Is this the Australian government freelancing calling for an independent inquiry or is there actually a group of countries now looking to establish such a measure?

GREG HUNT:

I think naturally at the end of any major global event, there will be and should be reviews, and they can occur at national level, they can occur at international level, they can occur on many different fronts.

And so as to the specific mechanism, I will leave that for the Foreign Minister at a time in the future. Right now, we’re focused on fighting this virus.

We are doing well in Australia but we still haven’t won. We are winning but we have not won yet. Therefore we have to focus on our containment and capacity.

Today is about capacity, going forward there will be absolutely many different pathways to reviews of what all countries have done.

Interestingly, before the virus outbreak, the WHO in 2018 identified Australia as being at the global forefront of preparedness for a pandemic.

I think they got that right, I do think they got that right as we can see in terms of our testing and tracing and our case numbers and in particular our flattening, sustained flattening of the curve, so there is plenty of time in the future for reviews. Right now, we’ve still got a job to do.

I’ll continue on, I’ve also got Tom.

JOURNALIST:

G’day Minister, thank you for taking our question. The Royal College of Psychiatrists is the latest medical college to join calls for people to be released from Immigration Detention.

They say that social distancing isn’t possible in confined conditions. Can you give me the Government’s response to those calls? There’s quite a long list of groups.

GREG HUNT:

I respect that there are those who have a long-standing, sustained difference of views with the Government. What we have done there is protected our borders and what we’ve done through this crisis is to protect our borders. These have been difficult, tough measures.

We are very focused on the mental health of people in all different circumstances and the health of people in all different circumstances.

But quarantine has saved lives, border protection has saved lives, and we’ll continue with both of those.

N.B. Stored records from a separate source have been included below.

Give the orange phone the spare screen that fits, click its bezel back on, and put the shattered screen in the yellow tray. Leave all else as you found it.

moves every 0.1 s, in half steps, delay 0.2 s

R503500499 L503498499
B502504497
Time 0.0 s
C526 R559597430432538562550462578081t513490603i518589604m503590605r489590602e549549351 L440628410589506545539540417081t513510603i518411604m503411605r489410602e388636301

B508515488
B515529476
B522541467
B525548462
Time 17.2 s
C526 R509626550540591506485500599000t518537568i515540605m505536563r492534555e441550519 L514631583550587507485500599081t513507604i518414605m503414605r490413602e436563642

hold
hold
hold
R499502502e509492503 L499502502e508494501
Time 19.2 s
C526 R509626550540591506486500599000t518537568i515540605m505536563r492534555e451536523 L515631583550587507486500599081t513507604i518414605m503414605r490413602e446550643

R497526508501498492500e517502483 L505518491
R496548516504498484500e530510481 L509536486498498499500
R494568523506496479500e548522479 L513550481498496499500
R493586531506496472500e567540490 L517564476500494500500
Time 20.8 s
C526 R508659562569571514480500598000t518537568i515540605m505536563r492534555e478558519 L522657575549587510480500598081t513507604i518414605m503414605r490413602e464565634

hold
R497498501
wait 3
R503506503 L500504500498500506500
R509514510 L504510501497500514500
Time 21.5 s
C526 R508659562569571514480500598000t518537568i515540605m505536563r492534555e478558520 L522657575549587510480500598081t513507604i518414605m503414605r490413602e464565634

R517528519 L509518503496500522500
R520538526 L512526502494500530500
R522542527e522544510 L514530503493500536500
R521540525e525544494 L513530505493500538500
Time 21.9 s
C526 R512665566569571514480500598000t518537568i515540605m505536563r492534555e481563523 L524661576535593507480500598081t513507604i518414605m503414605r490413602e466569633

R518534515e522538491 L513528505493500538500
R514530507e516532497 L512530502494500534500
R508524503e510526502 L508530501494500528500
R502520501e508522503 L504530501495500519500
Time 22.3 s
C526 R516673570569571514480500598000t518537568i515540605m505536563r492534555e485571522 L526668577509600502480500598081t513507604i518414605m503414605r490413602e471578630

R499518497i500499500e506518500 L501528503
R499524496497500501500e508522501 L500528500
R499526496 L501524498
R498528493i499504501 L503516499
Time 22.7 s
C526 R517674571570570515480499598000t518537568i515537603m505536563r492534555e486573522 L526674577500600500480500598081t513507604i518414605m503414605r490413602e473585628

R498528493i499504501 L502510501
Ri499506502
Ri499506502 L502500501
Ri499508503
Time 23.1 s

But we do want to make sure that there’s the strong, clear, mental health support, which as I mentioned earlier includes telehealth, and telehealth has seen over 4 million consultations, a large number of which have been in relation to mental health, as well as specific circumstances for those in specific circumstances.

I think Blake and Elias each had one more.

JOURNALIST:

(Inaudible question)

GREG HUNT:

We actually did move as a National Cabinet. So, I think the New South Wales Premier and Government has done a fantastic job, as have all of the states and territories.

Having a National Cabinet has meant that we didn’t suffer the divisions of 1919 and 1920 where the federation fractured and the results for Australia during the Spanish flu were agonising and deep human loss.

It wasn’t the catastrophe that we saw when, during the Depression, the federation splintered and during the Second World War there were deep tensions.

The National Cabinet has, I think, been a model and a fundamental change in the way that Australia’s operated.

The Prime Minister proposed it, the Premiers accepted it, and I think together the country’s moved in a way which is now pretty much the envy of the world. Elias?

JOURNALIST:

And just on other matters, did you receive a copy of Malcolm Turnbull’s (Inaudible)?

GREG HUNT:

I’m not aware of that and I certainly haven’t read it, and I can’t see any circumstances under which I’ll have the time to be reading it.

My focus has been on the coronavirus, my focus will continue to be on the coronavirus.

And I do want to finish by saying to Australians: at the outset we said we’ll get through this. We are getting through this.

But there is more work to be done and that work means that we have to maintain our difficult social isolation principles and behaviours, but Australians have done that magnificently.

But today helps us chart that way out, and the masks in particular are about giving us the pathway to a recommencement of elective surgery, treatment for Australians and the capacity to expand IVF and ultimately that helps us both through and out of our Covid-19 management.

And I want to thank all Australians and say: we’re getting there and the latest figures are a testimony to your efforts. Thank you very much.